Opinion
February 6, 1914.
Theodore K. McCarthy, for the appellant.
Terence Farley, for the respondent.
Relator is the lessee of a building in the borough of Manhattan, city of New York, which has been used by him and others as an automobile garage since 1903. Permits for its use were issued yearly until 1910, but since then no permit have been issued. The building is of brick, containing two stories and a basement and has fireproof floors. The relator has applied for a permit which has been refused and the purpose of this proceeding is to compel its issuance. In his application for a permit relator declared it to be his purpose to store and keep upon the premises 200 gallons of gasoline, 100 gallons of oil and 20 gallons of kerosene. The defendants the municipal explosives commission and the fire commissioner base their refusal to entertain relator's application for a permit upon the fact that the building for which a license is required is next door and adjacent to a public school attended by some 1,700 pupils, of whom about 700 are under the age of ten years. On the other side of the building is a five-story non-fireproof tenement house. The defendants justify their refusal as follows:
Chapter 899 of the Laws of 1911 amended section 727 of the Greater New York charter (Laws of 1901, chap. 466) by creating a bureau of fire prevention, and added to the charter eleven new sections (§ 774 et seq.), one of which (§ 778c) authorized the municipal explosives commission to issue certain regulations, which, when approved by the fire commissioner, should constitute a chapter of the code of city ordinances. Such regulations were accordingly issued and approved. (See Cosby's Code of Ordinances [Anno. 1913], 356-427; Id. 395, § 366 et seq.) One of them (§ 366) made it unlawful to use any building as a garage without a permit from the fire commissioner. Another (§ 368) provided that such a permit might be issued by the fire commissioner upon a written application, and another (§ 371) provided that it might be issued only with the approval of the municipal explosives commission.

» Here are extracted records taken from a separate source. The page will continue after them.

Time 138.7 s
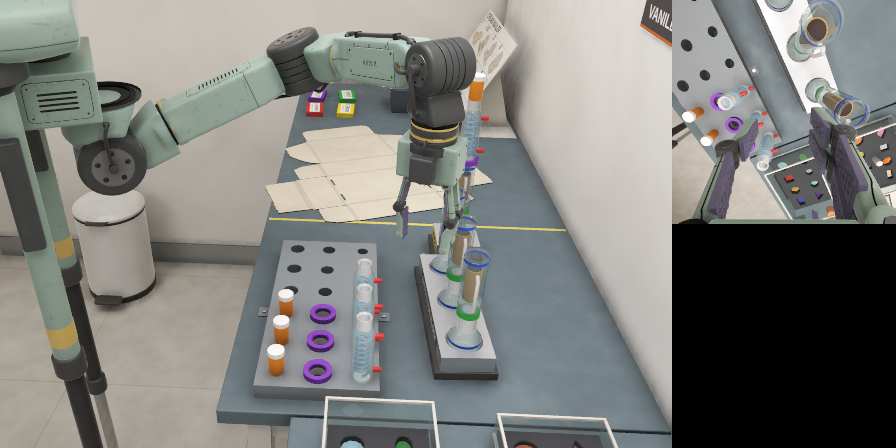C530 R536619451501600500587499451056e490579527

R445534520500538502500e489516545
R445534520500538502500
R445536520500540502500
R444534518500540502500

Among the restrictive provisions contained in another regulation or ordinance (§ 370) is one which forbids the issuance of such a permit for any building, shed or inclosure "which is situated within fifty (50) feet of the nearest wall of a building occupied as a school, theatre or other place of public amusement or assembly."

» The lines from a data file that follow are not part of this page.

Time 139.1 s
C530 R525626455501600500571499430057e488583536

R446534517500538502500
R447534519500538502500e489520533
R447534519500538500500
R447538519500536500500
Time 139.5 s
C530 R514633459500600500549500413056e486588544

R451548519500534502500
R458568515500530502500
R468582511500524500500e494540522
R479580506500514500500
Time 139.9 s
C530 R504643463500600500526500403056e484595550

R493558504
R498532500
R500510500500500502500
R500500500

If this ordinance is valid it affords complete justification for the refusal of the defendants to issue a permit. The relator's contention is that the ordinance or regulation, in so far as it forbids the issue of a license to a garage within fifty feet of a school, is unreasonable and, therefore, void. We do not so consider it. The affidavits read in behalf of the defendants, which for the purpose of this motion must be accepted as true, show very clearly the constant danger that there is that a fire may break forth in a garage, and that, from the nature of the materials stored therein, the results of such a fire are likely to be very disastrous if a place of assemblage be near by where many persons are congregated, and especially if the place of assemblage be a school filled with young children. The danger perhaps will result rather from panic than from the fire itself, but in either case it is a danger to be guarded against. It appears that there have already been three fires in the very building for which a permit is now asked, but fortunately they all occurred when the school was not in session. The regulation or ordinance is well within the power given by the Legislature and is well adapted to carry into effect the purpose of the legislation. We do not think and, therefore, cannot say that it is oppressive or unreasonable.
The order must, therefore, be affirmed, with ten dollars costs and disbursements.
INGRAHAM, P.J., McLAUGHLIN, CLARKE and HOTCHKISS, JJ., concurred.
Order affirmed, with ten dollars costs and disbursements.